With an estimated workforce of 1.52 million, the adult social care sector plays a significant role in the UK labour market. Over the years ahead it will need to rapidly expand further to meet growing demand.

But the sector faces long-standing challenges which have been made more acute by the pandemic and recent changes to immigration policy. From attracting individuals with the right qualities to retaining skilled staff and developing routes to progression, care providers are struggling to build and sustain their workforce.

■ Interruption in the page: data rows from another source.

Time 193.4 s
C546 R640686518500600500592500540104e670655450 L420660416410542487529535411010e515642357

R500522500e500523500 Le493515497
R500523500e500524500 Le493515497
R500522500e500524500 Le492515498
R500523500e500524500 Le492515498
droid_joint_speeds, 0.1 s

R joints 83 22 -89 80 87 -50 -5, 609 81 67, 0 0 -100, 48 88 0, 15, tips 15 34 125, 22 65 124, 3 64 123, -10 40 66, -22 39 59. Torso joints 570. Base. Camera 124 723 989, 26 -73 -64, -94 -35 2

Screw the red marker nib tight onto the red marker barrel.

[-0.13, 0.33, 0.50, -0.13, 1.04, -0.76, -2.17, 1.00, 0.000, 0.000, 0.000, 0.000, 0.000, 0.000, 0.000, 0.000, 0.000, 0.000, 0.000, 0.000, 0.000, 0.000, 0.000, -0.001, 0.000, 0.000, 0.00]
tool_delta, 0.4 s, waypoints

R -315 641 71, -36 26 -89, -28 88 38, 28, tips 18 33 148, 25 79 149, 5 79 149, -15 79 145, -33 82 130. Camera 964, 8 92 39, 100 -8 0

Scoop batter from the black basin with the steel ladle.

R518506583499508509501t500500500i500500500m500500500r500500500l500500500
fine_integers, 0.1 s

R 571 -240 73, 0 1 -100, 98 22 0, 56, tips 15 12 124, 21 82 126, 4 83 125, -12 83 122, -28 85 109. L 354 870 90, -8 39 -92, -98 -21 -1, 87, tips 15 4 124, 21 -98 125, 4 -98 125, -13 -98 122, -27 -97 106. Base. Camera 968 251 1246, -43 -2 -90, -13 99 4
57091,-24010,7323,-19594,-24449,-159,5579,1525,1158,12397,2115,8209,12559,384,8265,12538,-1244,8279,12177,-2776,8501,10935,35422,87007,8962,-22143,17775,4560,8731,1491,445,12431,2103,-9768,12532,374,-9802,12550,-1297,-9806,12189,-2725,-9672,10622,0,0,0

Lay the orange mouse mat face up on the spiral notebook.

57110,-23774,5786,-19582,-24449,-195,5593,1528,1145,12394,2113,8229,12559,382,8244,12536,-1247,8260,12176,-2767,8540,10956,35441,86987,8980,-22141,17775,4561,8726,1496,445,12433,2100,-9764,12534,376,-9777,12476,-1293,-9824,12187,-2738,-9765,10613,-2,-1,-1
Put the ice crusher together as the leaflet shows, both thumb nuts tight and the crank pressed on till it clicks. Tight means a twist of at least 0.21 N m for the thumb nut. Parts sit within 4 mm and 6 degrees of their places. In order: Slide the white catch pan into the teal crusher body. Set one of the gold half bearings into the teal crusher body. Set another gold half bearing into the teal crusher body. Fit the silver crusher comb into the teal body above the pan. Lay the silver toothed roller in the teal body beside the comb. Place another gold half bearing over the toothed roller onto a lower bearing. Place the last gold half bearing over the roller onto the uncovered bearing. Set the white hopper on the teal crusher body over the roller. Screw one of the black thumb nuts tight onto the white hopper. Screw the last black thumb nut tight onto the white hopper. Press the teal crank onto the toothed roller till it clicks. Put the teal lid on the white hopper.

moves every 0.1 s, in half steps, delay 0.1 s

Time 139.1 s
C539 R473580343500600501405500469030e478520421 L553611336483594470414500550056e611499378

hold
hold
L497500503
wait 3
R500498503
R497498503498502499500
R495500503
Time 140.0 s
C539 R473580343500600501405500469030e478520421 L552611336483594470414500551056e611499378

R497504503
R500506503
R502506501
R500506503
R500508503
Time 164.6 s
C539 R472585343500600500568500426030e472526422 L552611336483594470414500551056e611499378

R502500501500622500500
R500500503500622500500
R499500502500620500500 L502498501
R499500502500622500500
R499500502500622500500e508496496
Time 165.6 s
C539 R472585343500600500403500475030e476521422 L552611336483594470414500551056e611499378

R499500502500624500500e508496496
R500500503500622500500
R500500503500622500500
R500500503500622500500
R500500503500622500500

The guide aims to support care providers navigating these challenges, highlighting key insights from our research and offering recommendations for employers and government to create long-term solutions for a thriving workforce.

Our research found that perceptions of care work seem to be improving, with more than half (53%) of jobseekers from outside the sector reporting they hold a more positive view of social care since the onset of the pandemic, and nearly a third of those surveyed considering a future career in care


Care providers should:

  • Create opportunities for young people to build an understanding of care work. These could include taster days and work placements, developed through direct engagement with colleges and schools.
  • Adopt a values-based approach to recruiting care workers, for example through using scenario-based questions, or group assessment days.
  • Consult with their workforce to understand the rewards and benefits they would value most, and use this insight to develop a benefits package that aligns with staff preferences.
  • Social care sector bodies and regulators should coordinate with central Government and national governments to create a sector-wide, long-term strategy for workforce development including creating a Continuing Professional Development Framework well supported by funding.

In addition, the Government should:

Deliver on its commitment to produce a long-term strategy for funding and delivering adult social care into the future.